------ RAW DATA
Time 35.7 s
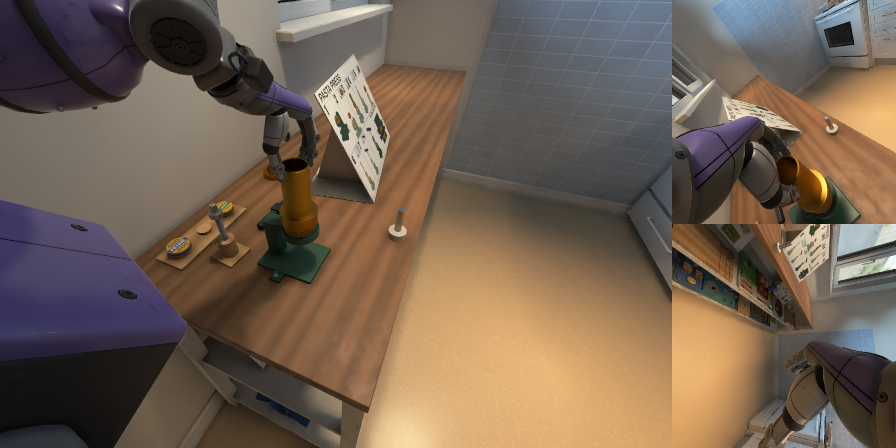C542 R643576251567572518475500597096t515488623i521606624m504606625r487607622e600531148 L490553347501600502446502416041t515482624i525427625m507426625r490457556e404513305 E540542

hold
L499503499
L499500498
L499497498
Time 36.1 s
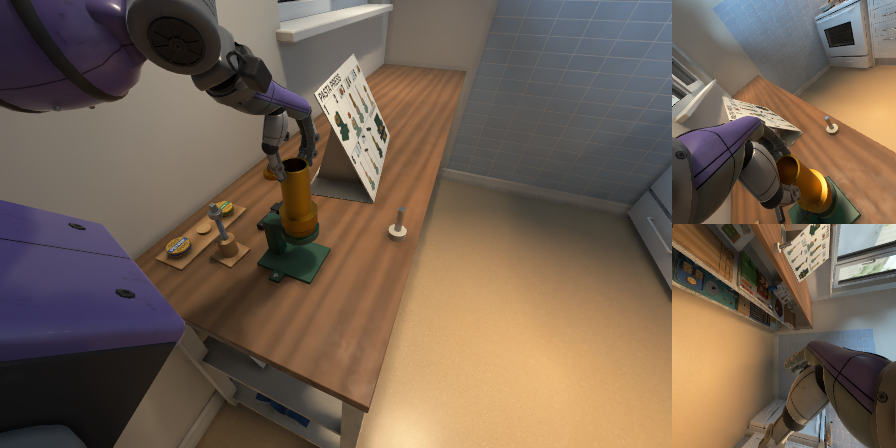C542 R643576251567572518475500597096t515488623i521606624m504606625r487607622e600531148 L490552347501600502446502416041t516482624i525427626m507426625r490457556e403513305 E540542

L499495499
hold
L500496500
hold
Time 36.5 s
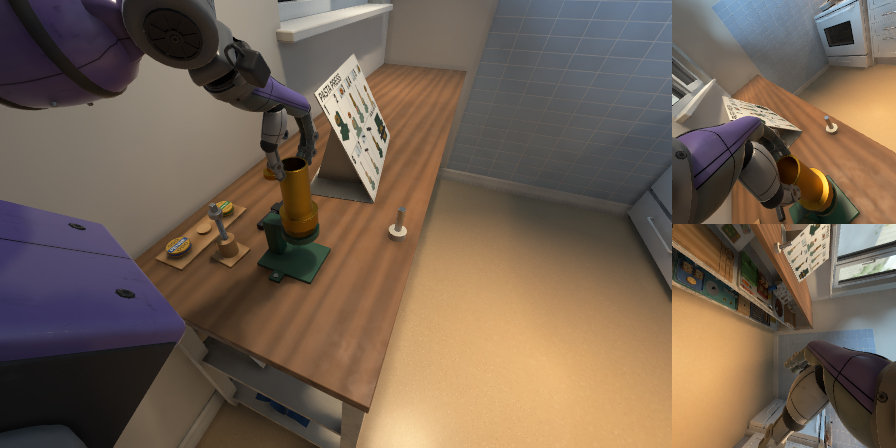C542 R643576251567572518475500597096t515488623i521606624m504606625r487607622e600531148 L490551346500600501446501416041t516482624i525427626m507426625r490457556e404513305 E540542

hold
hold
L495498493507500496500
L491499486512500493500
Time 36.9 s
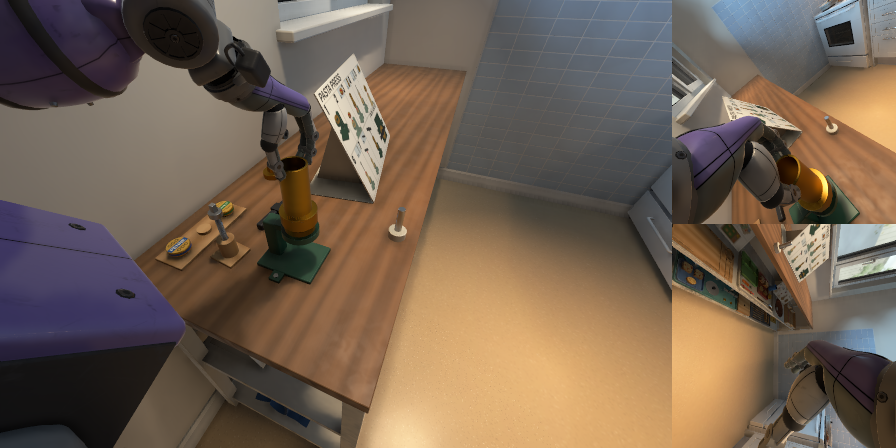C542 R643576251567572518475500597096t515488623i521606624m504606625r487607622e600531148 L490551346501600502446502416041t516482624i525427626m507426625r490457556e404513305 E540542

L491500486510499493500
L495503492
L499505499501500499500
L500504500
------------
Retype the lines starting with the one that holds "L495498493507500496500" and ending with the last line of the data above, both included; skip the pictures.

L495498493507500496500
L491499486512500493500
Time 36.9 s
C542 R643576251567572518475500597096t515488623i521606624m504606625r487607622e600531148 L490551346501600502446502416041t516482624i525427626m507426625r490457556e404513305 E540542

L491500486510499493500
L495503492
L499505499501500499500
L500504500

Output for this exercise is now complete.